ONNX Runtime integration with NVIDIA TensorRT in preview

Today we are excited to open source the preview of the NVIDIA TensorRT execution provider in ONNX Runtime. With this release, we are taking another step towards open and interoperable AI by enabling developers to easily leverage industry-leading GPU acceleration regardless of their choice of framework. Developers can now tap into the power of TensorRT through ONNX Runtime to accelerate inferencing of ONNX models, which can be exported or converted from PyTorch, TensorFlow, and many other popular frameworks.

Microsoft and NVIDIA worked closely to integrate the TensorRT execution provider with ONNX Runtime and have validated support for all the ONNX Models in the model zoo. With the TensorRT execution provider, ONNX Runtime delivers better inferencing performance on the same hardware compared to generic GPU acceleration. We have seen up to 2X improved performance using the TensorRT execution provider on internal workloads from Bing MultiMedia services.

How it works

ONNX Runtime together with its TensorRT execution provider accelerates the inferencing of deep learning models by parsing the graph and allocating specific nodes for execution by the TensorRT stack in supported hardware. The TensorRT execution provider interfaces with the TensorRT libraries that are preinstalled in the platform to process the ONNX sub-graph and execute it on NVIDIA hardware. This enables developers to run ONNX models across different flavors of hardware and build applications with the flexibility to target different hardware configurations. This architecture abstracts out the details of the hardware specific libraries that are essential to optimizing the execution of deep neural networks.

How to use the TensorRT execution provider

ONNX Runtime together with the TensorRT execution provider supports the ONNX Spec v1.2 or higher, with version 9 of the Opset. TensorRT optimized models can be deployed to all N-series VMs powered by NVIDIA GPUs on Azure.

To use TensorRT, you must first build ONNX Runtime with the TensorRT execution provider (use –use_tensorrt –tensorrt_home <path to location for TensorRT libraries in your local machine> flags in the build.sh tool). You can then take advantage of TensorRT by initiating the inference session through the ONNX Runtime APIs. ONNX Runtime will automatically prioritize the appropriate sub-graphs for execution by TensorRT to maximize performance.

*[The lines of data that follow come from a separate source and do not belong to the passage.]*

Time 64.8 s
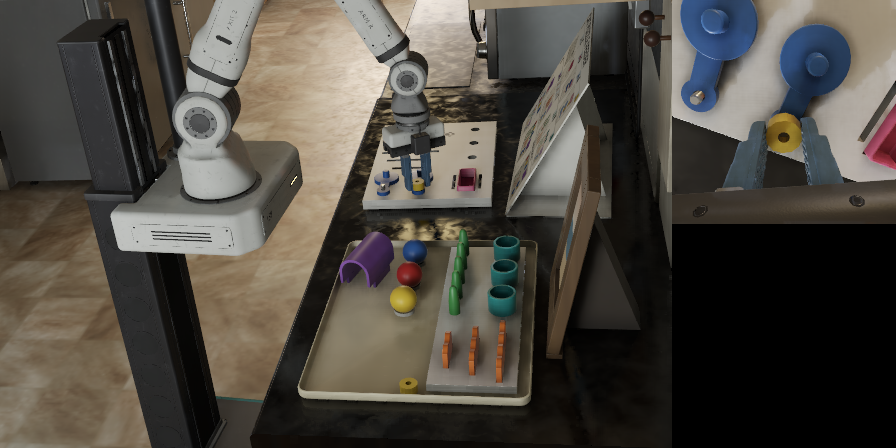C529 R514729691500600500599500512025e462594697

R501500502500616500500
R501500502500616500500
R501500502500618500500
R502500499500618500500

InferenceSession session_object{so};
session_object.RegisterExecutionProvider(std::make_unique<::onnxruntime::TensorrtExecutionProvider>());
status = session_object.Load(model_file_name);​

Detailed instructions are available on GitHub. In addition, a collection of standard tests are available through the onnx_test_runner utility in the repo to help verify the ONNX Runtime build with TensorRT execution provider.

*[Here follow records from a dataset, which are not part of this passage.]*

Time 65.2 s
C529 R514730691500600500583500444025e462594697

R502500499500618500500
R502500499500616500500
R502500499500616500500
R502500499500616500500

What is ONNX and ONNX Runtime

ONNX is an open format for deep learning and traditional machine learning models that Microsoft co-developed with Facebook and AWS. ONNX allows models to be represented in a common format that can be executed across different hardware platforms using ONNX Runtime. This gives developers the freedom to choose the right framework for their task, as well as the confidence to run their models efficiently on a variety of platforms with the hardware of their choice.

ONNX Runtime is the first publicly available inference engine with full support for ONNX 1.2 and higher including the ONNX-ML profile. ONNX Runtime is lightweight and modular with an extensible architecture that allows hardware accelerators such as TensorRT to plug in as “execution providers.” These execution providers unlock low latency and high efficiency neural network computations. Today, ONNX Runtime powers core scenarios that serve billions of users in Bing, Office, and more.

Another step towards open and interoperable AI

The preview of the TensorRT execution provider for ONNX Runtime marks another milestone in our venture to create an open and interoperable ecosystem for AI. We hope this makes it easier to drive AI innovation in a world with ever-increasing latency requirements for production models. We are continuously evolving and improving ONNX Runtime, and look forward to your feedback and contributions!  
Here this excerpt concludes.